Now, let’s look at S2D itself. Is it a gleam of light or just one more Microsoft’s failure? Keep reading and we’ll figure it out. S2D was designed as highly-available (HA) and highly-scalable software-defined storage (SDS). It enables to create virtual volumes on top of storage pool which, in turn, can be comprised of many physical disks. This time these can be spinning rust, SATA SSDs or PCIe attached NVMe drives in pretty much any possible combination. S2D utilizes only flash caching (no RAM cache still…), storage tiering, and erasure coding on 4 and more nodes. Together with RDMA (If your switches support it, lol, if you don’t have RDMA gear you can go fuck yourself, it’s a complete “no go” as S2D is bandwidth pig and CPU ogre…) and NVMe drives (Sure, you have to have some…) that son of a bitch delivers “unrivaled efficiency and performance”. On the paper 🙂 A bitter thing about S2D is licensing. As a feature it’s available only as part of Windows Server Datacenter Edition. In other words, to get S2D, you basically have to pay for all the “bells & whistles” Datacenter Edition has… even if you never asked for them! You know, it looks like Microsoft management was too lazy to create one more SKU like VMware did with their vSAN, so they just added their proprietary SDS to the rich man’s license. Fuck! So I have Nimble and need unlimited licensed VMs? I pay for S2D! I need only S2D for my SQL Server or HA file server, but I don’t run any VMs. I pay for unlimited VMs! Storage Replica is included regardless of what. Nice! Brain-dead motherfuckers 🙁 “New wave” of marketing. Whatever… S2D can be implemented in both converged and hyper-converged scenarios. In other words, it works in whatever virtualized environment you get, be it comprised of separate servers for compute and storage, or a single box for both layers “alles zusammen”.

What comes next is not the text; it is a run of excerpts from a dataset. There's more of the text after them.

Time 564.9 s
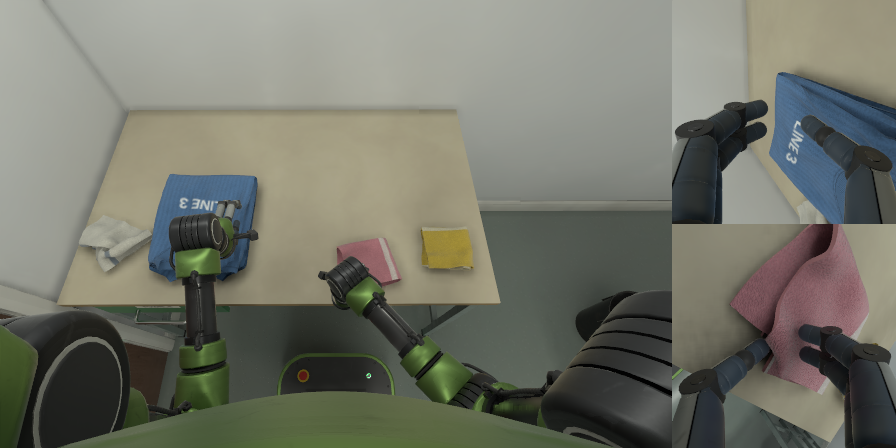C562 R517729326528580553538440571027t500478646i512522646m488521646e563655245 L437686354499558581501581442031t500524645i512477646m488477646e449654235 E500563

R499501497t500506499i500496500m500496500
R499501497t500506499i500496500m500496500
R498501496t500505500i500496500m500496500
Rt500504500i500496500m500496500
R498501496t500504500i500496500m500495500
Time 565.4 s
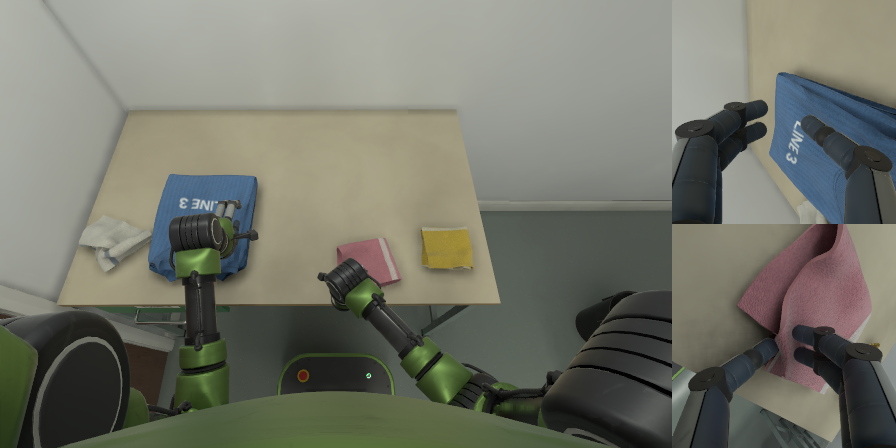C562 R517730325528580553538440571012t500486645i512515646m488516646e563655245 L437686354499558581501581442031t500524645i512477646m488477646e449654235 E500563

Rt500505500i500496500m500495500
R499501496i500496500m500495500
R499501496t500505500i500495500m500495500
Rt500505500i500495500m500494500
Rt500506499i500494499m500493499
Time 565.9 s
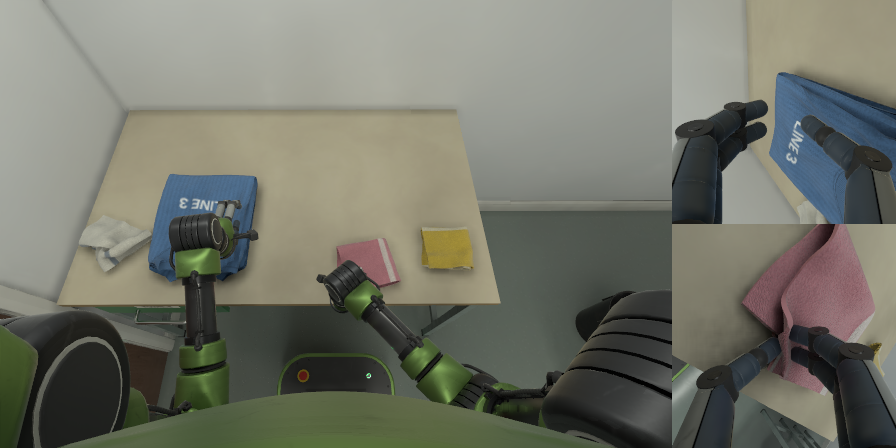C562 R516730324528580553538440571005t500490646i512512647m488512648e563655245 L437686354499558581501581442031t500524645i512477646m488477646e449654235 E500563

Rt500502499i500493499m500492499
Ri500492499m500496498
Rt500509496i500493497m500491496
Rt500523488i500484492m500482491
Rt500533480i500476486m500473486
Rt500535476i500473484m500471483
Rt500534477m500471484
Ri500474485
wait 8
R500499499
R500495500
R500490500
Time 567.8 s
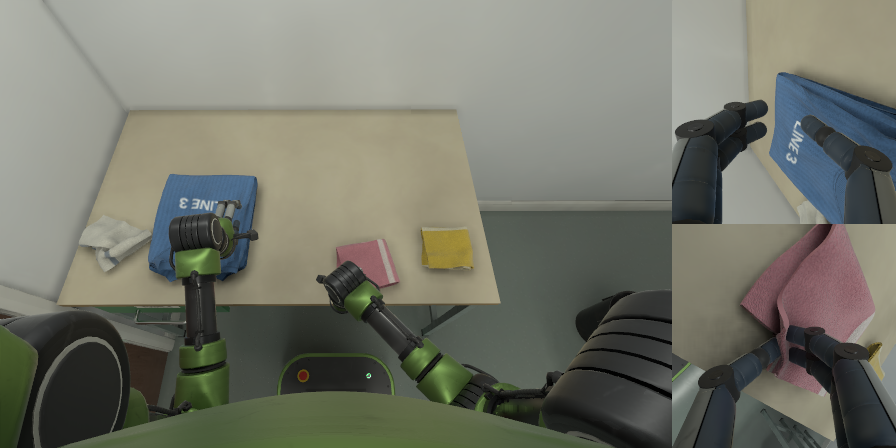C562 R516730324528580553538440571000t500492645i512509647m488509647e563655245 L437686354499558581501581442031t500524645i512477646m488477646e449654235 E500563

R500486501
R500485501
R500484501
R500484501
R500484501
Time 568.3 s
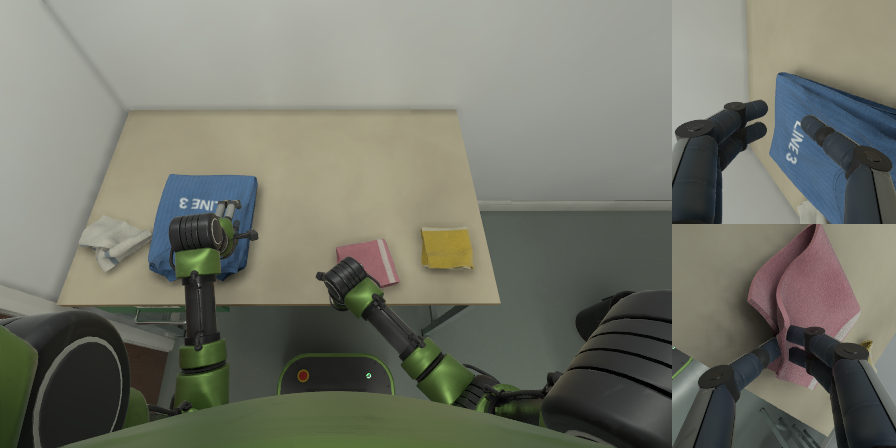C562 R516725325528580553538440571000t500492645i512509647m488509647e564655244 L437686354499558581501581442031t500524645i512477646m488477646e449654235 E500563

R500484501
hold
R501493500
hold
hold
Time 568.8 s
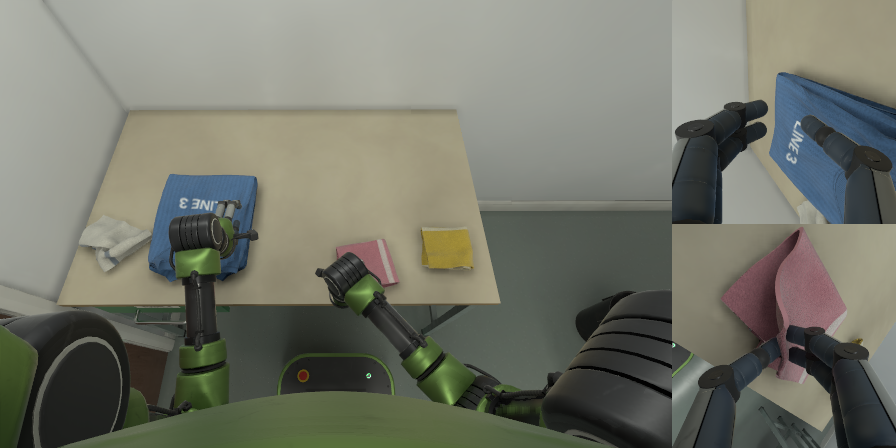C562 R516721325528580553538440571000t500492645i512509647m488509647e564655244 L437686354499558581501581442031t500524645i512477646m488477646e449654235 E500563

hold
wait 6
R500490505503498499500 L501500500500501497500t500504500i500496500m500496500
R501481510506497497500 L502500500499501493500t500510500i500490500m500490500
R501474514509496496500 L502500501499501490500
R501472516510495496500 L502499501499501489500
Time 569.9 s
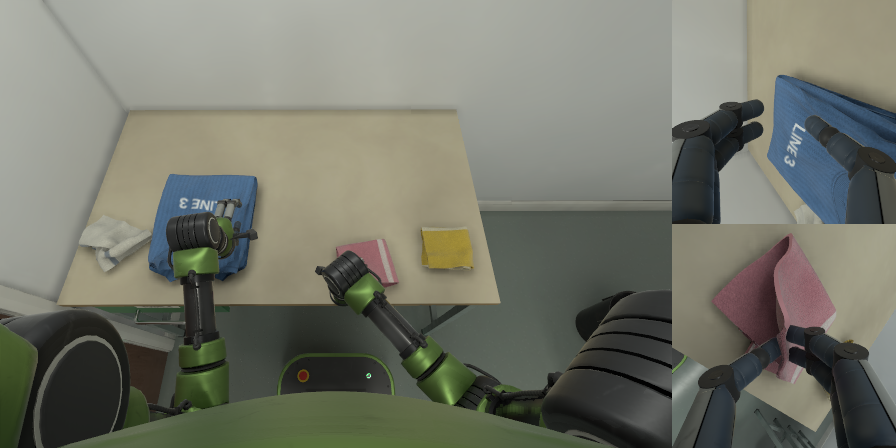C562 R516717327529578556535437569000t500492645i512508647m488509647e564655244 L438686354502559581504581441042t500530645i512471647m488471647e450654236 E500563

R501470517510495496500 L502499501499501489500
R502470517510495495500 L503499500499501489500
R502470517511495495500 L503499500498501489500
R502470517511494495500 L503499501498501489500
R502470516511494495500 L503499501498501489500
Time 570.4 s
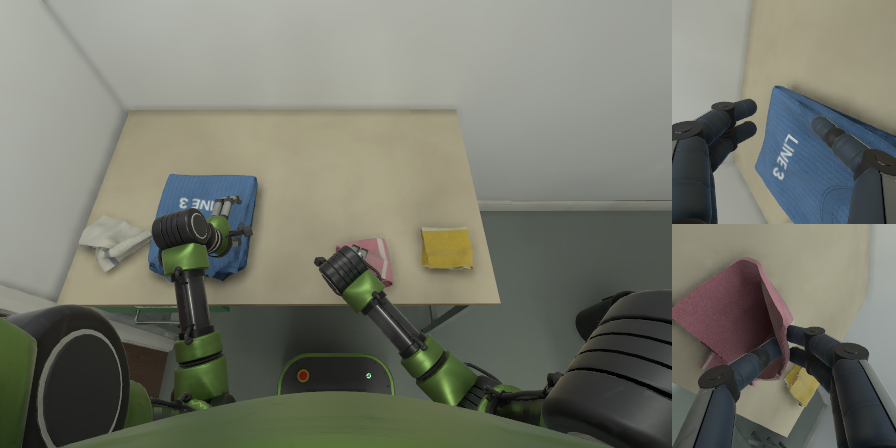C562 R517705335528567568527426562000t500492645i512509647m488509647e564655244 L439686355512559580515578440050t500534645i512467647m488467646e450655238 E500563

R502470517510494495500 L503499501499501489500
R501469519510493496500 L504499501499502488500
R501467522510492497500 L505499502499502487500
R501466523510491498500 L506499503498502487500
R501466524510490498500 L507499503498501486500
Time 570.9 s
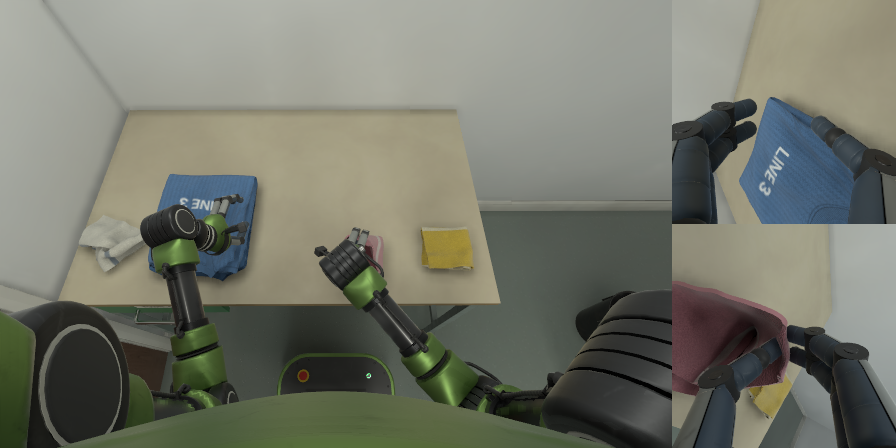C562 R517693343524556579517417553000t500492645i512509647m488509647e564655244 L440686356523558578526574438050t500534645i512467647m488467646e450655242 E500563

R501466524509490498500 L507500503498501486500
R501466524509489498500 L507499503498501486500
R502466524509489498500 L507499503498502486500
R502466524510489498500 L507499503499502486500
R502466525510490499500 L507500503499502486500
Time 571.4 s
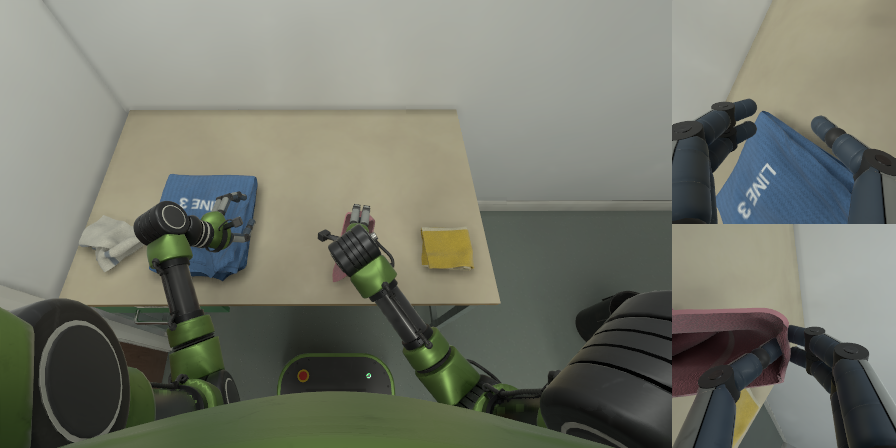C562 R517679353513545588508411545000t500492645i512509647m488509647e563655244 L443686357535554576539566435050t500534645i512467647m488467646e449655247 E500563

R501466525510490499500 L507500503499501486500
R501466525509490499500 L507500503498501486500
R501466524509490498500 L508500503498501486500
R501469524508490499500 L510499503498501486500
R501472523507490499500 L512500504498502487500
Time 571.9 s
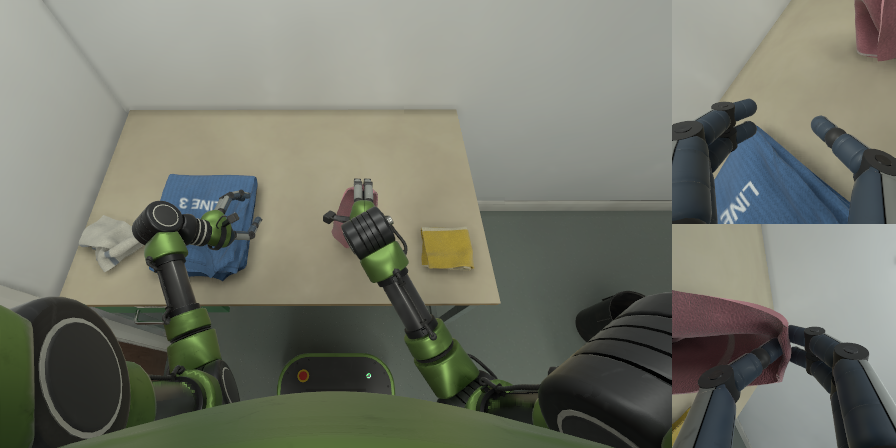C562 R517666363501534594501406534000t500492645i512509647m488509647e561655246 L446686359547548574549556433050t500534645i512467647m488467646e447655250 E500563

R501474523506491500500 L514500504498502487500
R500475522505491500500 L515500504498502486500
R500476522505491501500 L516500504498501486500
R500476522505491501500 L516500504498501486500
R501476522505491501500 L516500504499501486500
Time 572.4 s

Now, we believe you know enough about Storage Spaces Direct. Let’s move on!
Today, we’re filming a tape with Storage Spaces Direct (S2D) running on top of the 8 NVMe datastore (2 Enterprise-grade NVMes per host). As usual, we’ll investigate how solution performs in the 4-node cluster. For test purpose, we’ll gradually increase the number of VMs running in the cluster till the overall performance stops growing. At the end, we’ll run the same tests on the single NVMe to get some reference values. Based on these reference values, we’ll judge on the overall S2D performance. How far they can jump.
1. Check whether underlying NVMe (Intel SSD DC P3700 2TB) perform as the vendor says. Tests are held within “bare metal” Windows Server 2016 environment.
2. Build a 4-node cluster and enable Hyper-V role everywhere.
3. Pool 8 NVMes into one S2D pool.
4. Create a bunch of Virtual Disks on top of that storage pool, and present them as Cluster Shared Volumes (CSV) to the cluster. Note, each VM will get it’s own Cluster Shared Volume which overrides Microsoft’s own recommendation of having at least one CSV per physical Hyper-V host.
5. Create a Windows Server 2016 VM. Its “system” disk is located on the host itself, while its “data” 256GB Hyper-V Virtual Disk is located on the Cluster Shared Volume managed by S2D. Today, this larger “data” Virtual Disk gonna be our working horse.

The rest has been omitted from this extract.